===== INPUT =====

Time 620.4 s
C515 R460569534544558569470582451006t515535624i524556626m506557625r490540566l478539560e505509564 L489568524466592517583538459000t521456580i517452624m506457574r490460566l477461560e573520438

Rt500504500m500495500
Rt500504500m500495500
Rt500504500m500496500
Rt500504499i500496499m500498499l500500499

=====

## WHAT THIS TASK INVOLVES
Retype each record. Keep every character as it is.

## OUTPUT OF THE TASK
Time 620.4 s
C515 R460569534544558569470582451006t515535624i524556626m506557625r490540566l478539560e505509564 L489568524466592517583538459000t521456580i517452624m506457574r490460566l477461560e573520438

Rt500504500m500495500
Rt500504500m500495500
Rt500504500m500496500
Rt500504499i500496499m500498499l500500499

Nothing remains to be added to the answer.